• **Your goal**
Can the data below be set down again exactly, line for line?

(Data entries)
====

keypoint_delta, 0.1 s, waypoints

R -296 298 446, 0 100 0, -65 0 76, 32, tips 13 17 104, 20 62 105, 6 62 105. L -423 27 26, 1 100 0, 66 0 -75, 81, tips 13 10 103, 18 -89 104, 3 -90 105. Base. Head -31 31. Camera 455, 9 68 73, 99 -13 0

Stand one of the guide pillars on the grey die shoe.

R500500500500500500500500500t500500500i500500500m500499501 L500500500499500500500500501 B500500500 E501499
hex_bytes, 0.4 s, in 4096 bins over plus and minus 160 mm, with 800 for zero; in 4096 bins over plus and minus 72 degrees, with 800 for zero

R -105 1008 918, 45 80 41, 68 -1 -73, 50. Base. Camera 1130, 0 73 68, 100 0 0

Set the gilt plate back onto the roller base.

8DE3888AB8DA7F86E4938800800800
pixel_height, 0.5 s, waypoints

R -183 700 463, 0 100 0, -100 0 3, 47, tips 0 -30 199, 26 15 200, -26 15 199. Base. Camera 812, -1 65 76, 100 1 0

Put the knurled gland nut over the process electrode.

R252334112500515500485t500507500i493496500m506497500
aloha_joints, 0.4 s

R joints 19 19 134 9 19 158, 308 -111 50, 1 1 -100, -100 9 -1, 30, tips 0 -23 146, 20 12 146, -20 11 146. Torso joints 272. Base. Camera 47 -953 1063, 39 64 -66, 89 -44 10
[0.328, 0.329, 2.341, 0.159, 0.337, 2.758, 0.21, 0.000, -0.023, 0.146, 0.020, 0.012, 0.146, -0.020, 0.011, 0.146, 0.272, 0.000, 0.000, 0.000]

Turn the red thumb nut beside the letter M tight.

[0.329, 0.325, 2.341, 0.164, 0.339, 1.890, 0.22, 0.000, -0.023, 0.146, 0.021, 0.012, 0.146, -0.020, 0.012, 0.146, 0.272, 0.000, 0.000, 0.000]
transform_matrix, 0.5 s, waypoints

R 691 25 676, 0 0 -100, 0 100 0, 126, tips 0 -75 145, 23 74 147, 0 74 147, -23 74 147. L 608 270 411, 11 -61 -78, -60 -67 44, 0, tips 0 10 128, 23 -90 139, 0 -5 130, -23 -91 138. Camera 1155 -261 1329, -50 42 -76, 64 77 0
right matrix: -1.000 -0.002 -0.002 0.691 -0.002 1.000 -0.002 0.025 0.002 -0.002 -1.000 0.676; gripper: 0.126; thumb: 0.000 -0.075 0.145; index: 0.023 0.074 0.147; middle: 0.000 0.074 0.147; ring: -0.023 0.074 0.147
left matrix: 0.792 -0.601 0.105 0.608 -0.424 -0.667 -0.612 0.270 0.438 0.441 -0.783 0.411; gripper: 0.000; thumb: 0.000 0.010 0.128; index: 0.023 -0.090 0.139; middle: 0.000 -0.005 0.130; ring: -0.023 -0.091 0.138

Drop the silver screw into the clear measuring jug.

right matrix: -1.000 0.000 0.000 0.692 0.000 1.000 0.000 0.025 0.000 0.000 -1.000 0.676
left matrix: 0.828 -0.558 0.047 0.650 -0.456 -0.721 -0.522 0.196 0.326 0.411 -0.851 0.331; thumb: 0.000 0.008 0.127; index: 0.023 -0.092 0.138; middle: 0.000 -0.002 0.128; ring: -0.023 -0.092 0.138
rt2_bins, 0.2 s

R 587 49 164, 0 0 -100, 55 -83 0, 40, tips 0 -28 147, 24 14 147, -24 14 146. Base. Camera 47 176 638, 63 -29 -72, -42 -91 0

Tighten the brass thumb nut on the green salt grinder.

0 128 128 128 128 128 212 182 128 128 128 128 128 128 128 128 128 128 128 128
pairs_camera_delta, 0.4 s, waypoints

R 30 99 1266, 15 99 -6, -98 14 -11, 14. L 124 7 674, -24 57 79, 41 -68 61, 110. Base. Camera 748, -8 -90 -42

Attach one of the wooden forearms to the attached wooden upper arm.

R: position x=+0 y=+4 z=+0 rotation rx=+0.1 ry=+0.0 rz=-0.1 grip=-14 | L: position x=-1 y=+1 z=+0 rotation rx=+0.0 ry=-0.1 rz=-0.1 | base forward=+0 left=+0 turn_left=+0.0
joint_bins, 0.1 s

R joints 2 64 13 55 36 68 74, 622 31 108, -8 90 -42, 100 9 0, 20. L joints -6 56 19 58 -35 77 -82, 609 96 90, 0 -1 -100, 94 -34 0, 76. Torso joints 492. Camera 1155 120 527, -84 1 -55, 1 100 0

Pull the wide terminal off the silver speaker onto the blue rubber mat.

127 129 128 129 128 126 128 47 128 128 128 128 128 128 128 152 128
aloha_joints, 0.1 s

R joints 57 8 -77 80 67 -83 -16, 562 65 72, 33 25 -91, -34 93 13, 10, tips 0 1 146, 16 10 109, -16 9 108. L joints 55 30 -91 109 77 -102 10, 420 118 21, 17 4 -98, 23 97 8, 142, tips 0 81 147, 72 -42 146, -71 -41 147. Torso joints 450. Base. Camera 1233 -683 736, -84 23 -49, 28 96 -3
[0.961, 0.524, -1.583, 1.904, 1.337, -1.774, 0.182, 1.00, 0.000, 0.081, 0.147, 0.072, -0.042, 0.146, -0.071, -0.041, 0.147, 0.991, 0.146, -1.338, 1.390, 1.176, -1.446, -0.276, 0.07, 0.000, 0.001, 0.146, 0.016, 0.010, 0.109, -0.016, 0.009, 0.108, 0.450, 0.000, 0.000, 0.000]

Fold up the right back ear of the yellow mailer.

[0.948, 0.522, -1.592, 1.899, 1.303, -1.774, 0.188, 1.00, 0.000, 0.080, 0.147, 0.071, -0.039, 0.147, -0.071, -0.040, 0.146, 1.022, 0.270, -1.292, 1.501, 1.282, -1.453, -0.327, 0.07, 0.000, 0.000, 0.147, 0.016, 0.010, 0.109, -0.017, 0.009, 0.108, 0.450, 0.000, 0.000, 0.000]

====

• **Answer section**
keypoint_delta, 0.1 s, waypoints

R -296 298 446, 0 100 0, -65 0 76, 32, tips 13 17 104, 20 62 105, 6 62 105. L -423 27 26, 1 100 0, 66 0 -75, 81, tips 13 10 103, 18 -89 104, 3 -90 105. Base. Head -31 31. Camera 455, 9 68 73, 99 -13 0

Stand one of the guide pillars on the grey die shoe.

R500500500500500500500500500t500500500i500500500m500499501 L500500500499500500500500501 B500500500 E501499
hex_bytes, 0.4 s, in 4096 bins over plus and minus 160 mm, with 800 for zero; in 4096 bins over plus and minus 72 degrees, with 800 for zero

R -105 1008 918, 45 80 41, 68 -1 -73, 50. Base. Camera 1130, 0 73 68, 100 0 0

Set the gilt plate back onto the roller base.

8DE3888AB8DA7F86E4938800800800
pixel_height, 0.5 s, waypoints

R -183 700 463, 0 100 0, -100 0 3, 47, tips 0 -30 199, 26 15 200, -26 15 199. Base. Camera 812, -1 65 76, 100 1 0

Put the knurled gland nut over the process electrode.

R252334112500515500485t500507500i493496500m506497500
aloha_joints, 0.4 s

R joints 19 19 134 9 19 158, 308 -111 50, 1 1 -100, -100 9 -1, 30, tips 0 -23 146, 20 12 146, -20 11 146. Torso joints 272. Base. Camera 47 -953 1063, 39 64 -66, 89 -44 10
[0.328, 0.329, 2.341, 0.159, 0.337, 2.758, 0.21, 0.000, -0.023, 0.146, 0.020, 0.012, 0.146, -0.020, 0.011, 0.146, 0.272, 0.000, 0.000, 0.000]

Turn the red thumb nut beside the letter M tight.

[0.329, 0.325, 2.341, 0.164, 0.339, 1.890, 0.22, 0.000, -0.023, 0.146, 0.021, 0.012, 0.146, -0.020, 0.012, 0.146, 0.272, 0.000, 0.000, 0.000]
transform_matrix, 0.5 s, waypoints

R 691 25 676, 0 0 -100, 0 100 0, 126, tips 0 -75 145, 23 74 147, 0 74 147, -23 74 147. L 608 270 411, 11 -61 -78, -60 -67 44, 0, tips 0 10 128, 23 -90 139, 0 -5 130, -23 -91 138. Camera 1155 -261 1329, -50 42 -76, 64 77 0
right matrix: -1.000 -0.002 -0.002 0.691 -0.002 1.000 -0.002 0.025 0.002 -0.002 -1.000 0.676; gripper: 0.126; thumb: 0.000 -0.075 0.145; index: 0.023 0.074 0.147; middle: 0.000 0.074 0.147; ring: -0.023 0.074 0.147
left matrix: 0.792 -0.601 0.105 0.608 -0.424 -0.667 -0.612 0.270 0.438 0.441 -0.783 0.411; gripper: 0.000; thumb: 0.000 0.010 0.128; index: 0.023 -0.090 0.139; middle: 0.000 -0.005 0.130; ring: -0.023 -0.091 0.138

Drop the silver screw into the clear measuring jug.

right matrix: -1.000 0.000 0.000 0.692 0.000 1.000 0.000 0.025 0.000 0.000 -1.000 0.676
left matrix: 0.828 -0.558 0.047 0.650 -0.456 -0.721 -0.522 0.196 0.326 0.411 -0.851 0.331; thumb: 0.000 0.008 0.127; index: 0.023 -0.092 0.138; middle: 0.000 -0.002 0.128; ring: -0.023 -0.092 0.138
rt2_bins, 0.2 s

R 587 49 164, 0 0 -100, 55 -83 0, 40, tips 0 -28 147, 24 14 147, -24 14 146. Base. Camera 47 176 638, 63 -29 -72, -42 -91 0

Tighten the brass thumb nut on the green salt grinder.

0 128 128 128 128 128 212 182 128 128 128 128 128 128 128 128 128 128 128 128
pairs_camera_delta, 0.4 s, waypoints

R 30 99 1266, 15 99 -6, -98 14 -11, 14. L 124 7 674, -24 57 79, 41 -68 61, 110. Base. Camera 748, -8 -90 -42

Attach one of the wooden forearms to the attached wooden upper arm.

R: position x=+0 y=+4 z=+0 rotation rx=+0.1 ry=+0.0 rz=-0.1 grip=-14 | L: position x=-1 y=+1 z=+0 rotation rx=+0.0 ry=-0.1 rz=-0.1 | base forward=+0 left=+0 turn_left=+0.0
joint_bins, 0.1 s

R joints 2 64 13 55 36 68 74, 622 31 108, -8 90 -42, 100 9 0, 20. L joints -6 56 19 58 -35 77 -82, 609 96 90, 0 -1 -100, 94 -34 0, 76. Torso joints 492. Camera 1155 120 527, -84 1 -55, 1 100 0

Pull the wide terminal off the silver speaker onto the blue rubber mat.

127 129 128 129 128 126 128 47 128 128 128 128 128 128 128 152 128
aloha_joints, 0.1 s

R joints 57 8 -77 80 67 -83 -16, 562 65 72, 33 25 -91, -34 93 13, 10, tips 0 1 146, 16 10 109, -16 9 108. L joints 55 30 -91 109 77 -102 10, 420 118 21, 17 4 -98, 23 97 8, 142, tips 0 81 147, 72 -42 146, -71 -41 147. Torso joints 450. Base. Camera 1233 -683 736, -84 23 -49, 28 96 -3
[0.961, 0.524, -1.583, 1.904, 1.337, -1.774, 0.182, 1.00, 0.000, 0.081, 0.147, 0.072, -0.042, 0.146, -0.071, -0.041, 0.147, 0.991, 0.146, -1.338, 1.390, 1.176, -1.446, -0.276, 0.07, 0.000, 0.001, 0.146, 0.016, 0.010, 0.109, -0.016, 0.009, 0.108, 0.450, 0.000, 0.000, 0.000]

Fold up the right back ear of the yellow mailer.

[0.948, 0.522, -1.592, 1.899, 1.303, -1.774, 0.188, 1.00, 0.000, 0.080, 0.147, 0.071, -0.039, 0.147, -0.071, -0.040, 0.146, 1.022, 0.270, -1.292, 1.501, 1.282, -1.453, -0.327, 0.07, 0.000, 0.000, 0.147, 0.016, 0.010, 0.109, -0.017, 0.009, 0.108, 0.450, 0.000, 0.000, 0.000]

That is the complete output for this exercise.